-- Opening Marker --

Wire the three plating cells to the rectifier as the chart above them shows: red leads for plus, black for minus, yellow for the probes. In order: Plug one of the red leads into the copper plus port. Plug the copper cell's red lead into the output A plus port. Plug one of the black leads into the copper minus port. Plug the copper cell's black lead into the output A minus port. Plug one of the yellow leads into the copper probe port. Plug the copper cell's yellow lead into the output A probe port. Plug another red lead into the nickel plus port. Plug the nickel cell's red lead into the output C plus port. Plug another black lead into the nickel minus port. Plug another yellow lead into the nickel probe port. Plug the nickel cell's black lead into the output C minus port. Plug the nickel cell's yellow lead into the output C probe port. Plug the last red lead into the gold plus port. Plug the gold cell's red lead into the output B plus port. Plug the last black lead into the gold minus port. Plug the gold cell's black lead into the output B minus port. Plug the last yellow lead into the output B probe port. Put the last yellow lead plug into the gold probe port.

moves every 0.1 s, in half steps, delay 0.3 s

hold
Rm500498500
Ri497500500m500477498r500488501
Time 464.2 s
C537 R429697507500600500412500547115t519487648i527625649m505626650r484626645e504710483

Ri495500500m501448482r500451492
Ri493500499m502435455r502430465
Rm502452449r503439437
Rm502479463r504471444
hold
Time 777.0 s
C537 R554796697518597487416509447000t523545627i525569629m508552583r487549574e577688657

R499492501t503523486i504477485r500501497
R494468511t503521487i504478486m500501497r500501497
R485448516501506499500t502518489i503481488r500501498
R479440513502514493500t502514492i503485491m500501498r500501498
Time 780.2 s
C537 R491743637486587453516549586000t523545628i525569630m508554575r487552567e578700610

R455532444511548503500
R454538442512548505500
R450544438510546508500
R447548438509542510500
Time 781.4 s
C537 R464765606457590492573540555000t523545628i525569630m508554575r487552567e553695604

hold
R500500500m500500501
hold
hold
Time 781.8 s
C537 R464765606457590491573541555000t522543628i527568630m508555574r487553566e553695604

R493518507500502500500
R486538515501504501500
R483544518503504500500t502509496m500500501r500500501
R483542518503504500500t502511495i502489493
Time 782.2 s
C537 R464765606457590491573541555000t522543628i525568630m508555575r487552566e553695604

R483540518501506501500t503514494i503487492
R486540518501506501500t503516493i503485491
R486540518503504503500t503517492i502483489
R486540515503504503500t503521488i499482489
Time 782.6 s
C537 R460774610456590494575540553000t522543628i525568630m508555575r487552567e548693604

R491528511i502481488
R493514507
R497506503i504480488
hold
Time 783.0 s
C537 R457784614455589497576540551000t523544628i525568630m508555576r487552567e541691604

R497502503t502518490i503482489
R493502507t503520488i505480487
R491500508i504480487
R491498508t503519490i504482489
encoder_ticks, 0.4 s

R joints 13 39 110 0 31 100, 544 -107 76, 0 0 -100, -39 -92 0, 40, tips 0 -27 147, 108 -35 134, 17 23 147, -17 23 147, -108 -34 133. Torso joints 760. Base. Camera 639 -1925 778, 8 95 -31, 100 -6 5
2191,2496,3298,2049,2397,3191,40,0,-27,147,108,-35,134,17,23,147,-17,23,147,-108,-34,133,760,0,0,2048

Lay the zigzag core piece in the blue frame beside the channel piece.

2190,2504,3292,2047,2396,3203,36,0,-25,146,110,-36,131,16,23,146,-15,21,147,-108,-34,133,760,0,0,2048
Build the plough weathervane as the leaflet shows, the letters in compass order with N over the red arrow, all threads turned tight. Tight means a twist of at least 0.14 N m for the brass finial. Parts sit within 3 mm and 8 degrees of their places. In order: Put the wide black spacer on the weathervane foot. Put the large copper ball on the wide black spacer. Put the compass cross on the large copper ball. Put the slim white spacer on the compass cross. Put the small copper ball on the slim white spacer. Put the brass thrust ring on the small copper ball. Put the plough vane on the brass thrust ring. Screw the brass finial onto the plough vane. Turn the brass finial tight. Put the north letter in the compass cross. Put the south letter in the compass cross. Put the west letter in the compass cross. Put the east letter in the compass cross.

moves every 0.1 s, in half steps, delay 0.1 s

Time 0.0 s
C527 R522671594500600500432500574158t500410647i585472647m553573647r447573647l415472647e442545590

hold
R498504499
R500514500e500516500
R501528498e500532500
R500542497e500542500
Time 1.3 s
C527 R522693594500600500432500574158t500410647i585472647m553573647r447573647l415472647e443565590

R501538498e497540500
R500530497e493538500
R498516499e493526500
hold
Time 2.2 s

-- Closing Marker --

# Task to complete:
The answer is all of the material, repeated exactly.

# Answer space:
Wire the three plating cells to the rectifier as the chart above them shows: red leads for plus, black for minus, yellow for the probes. In order: Plug one of the red leads into the copper plus port. Plug the copper cell's red lead into the output A plus port. Plug one of the black leads into the copper minus port. Plug the copper cell's black lead into the output A minus port. Plug one of the yellow leads into the copper probe port. Plug the copper cell's yellow lead into the output A probe port. Plug another red lead into the nickel plus port. Plug the nickel cell's red lead into the output C plus port. Plug another black lead into the nickel minus port. Plug another yellow lead into the nickel probe port. Plug the nickel cell's black lead into the output C minus port. Plug the nickel cell's yellow lead into the output C probe port. Plug the last red lead into the gold plus port. Plug the gold cell's red lead into the output B plus port. Plug the last black lead into the gold minus port. Plug the gold cell's black lead into the output B minus port. Plug the last yellow lead into the output B probe port. Put the last yellow lead plug into the gold probe port.

moves every 0.1 s, in half steps, delay 0.3 s

hold
Rm500498500
Ri497500500m500477498r500488501
Time 464.2 s
C537 R429697507500600500412500547115t519487648i527625649m505626650r484626645e504710483

Ri495500500m501448482r500451492
Ri493500499m502435455r502430465
Rm502452449r503439437
Rm502479463r504471444
hold
Time 777.0 s
C537 R554796697518597487416509447000t523545627i525569629m508552583r487549574e577688657

R499492501t503523486i504477485r500501497
R494468511t503521487i504478486m500501497r500501497
R485448516501506499500t502518489i503481488r500501498
R479440513502514493500t502514492i503485491m500501498r500501498
Time 780.2 s
C537 R491743637486587453516549586000t523545628i525569630m508554575r487552567e578700610

R455532444511548503500
R454538442512548505500
R450544438510546508500
R447548438509542510500
Time 781.4 s
C537 R464765606457590492573540555000t523545628i525569630m508554575r487552567e553695604

hold
R500500500m500500501
hold
hold
Time 781.8 s
C537 R464765606457590491573541555000t522543628i527568630m508555574r487553566e553695604

R493518507500502500500
R486538515501504501500
R483544518503504500500t502509496m500500501r500500501
R483542518503504500500t502511495i502489493
Time 782.2 s
C537 R464765606457590491573541555000t522543628i525568630m508555575r487552566e553695604

R483540518501506501500t503514494i503487492
R486540518501506501500t503516493i503485491
R486540518503504503500t503517492i502483489
R486540515503504503500t503521488i499482489
Time 782.6 s
C537 R460774610456590494575540553000t522543628i525568630m508555575r487552567e548693604

R491528511i502481488
R493514507
R497506503i504480488
hold
Time 783.0 s
C537 R457784614455589497576540551000t523544628i525568630m508555576r487552567e541691604

R497502503t502518490i503482489
R493502507t503520488i505480487
R491500508i504480487
R491498508t503519490i504482489
encoder_ticks, 0.4 s

R joints 13 39 110 0 31 100, 544 -107 76, 0 0 -100, -39 -92 0, 40, tips 0 -27 147, 108 -35 134, 17 23 147, -17 23 147, -108 -34 133. Torso joints 760. Base. Camera 639 -1925 778, 8 95 -31, 100 -6 5
2191,2496,3298,2049,2397,3191,40,0,-27,147,108,-35,134,17,23,147,-17,23,147,-108,-34,133,760,0,0,2048

Lay the zigzag core piece in the blue frame beside the channel piece.

2190,2504,3292,2047,2396,3203,36,0,-25,146,110,-36,131,16,23,146,-15,21,147,-108,-34,133,760,0,0,2048
Build the plough weathervane as the leaflet shows, the letters in compass order with N over the red arrow, all threads turned tight. Tight means a twist of at least 0.14 N m for the brass finial. Parts sit within 3 mm and 8 degrees of their places. In order: Put the wide black spacer on the weathervane foot. Put the large copper ball on the wide black spacer. Put the compass cross on the large copper ball. Put the slim white spacer on the compass cross. Put the small copper ball on the slim white spacer. Put the brass thrust ring on the small copper ball. Put the plough vane on the brass thrust ring. Screw the brass finial onto the plough vane. Turn the brass finial tight. Put the north letter in the compass cross. Put the south letter in the compass cross. Put the west letter in the compass cross. Put the east letter in the compass cross.

moves every 0.1 s, in half steps, delay 0.1 s

Time 0.0 s
C527 R522671594500600500432500574158t500410647i585472647m553573647r447573647l415472647e442545590

hold
R498504499
R500514500e500516500
R501528498e500532500
R500542497e500542500
Time 1.3 s
C527 R522693594500600500432500574158t500410647i585472647m553573647r447573647l415472647e443565590

R501538498e497540500
R500530497e493538500
R498516499e493526500
hold
Time 2.2 s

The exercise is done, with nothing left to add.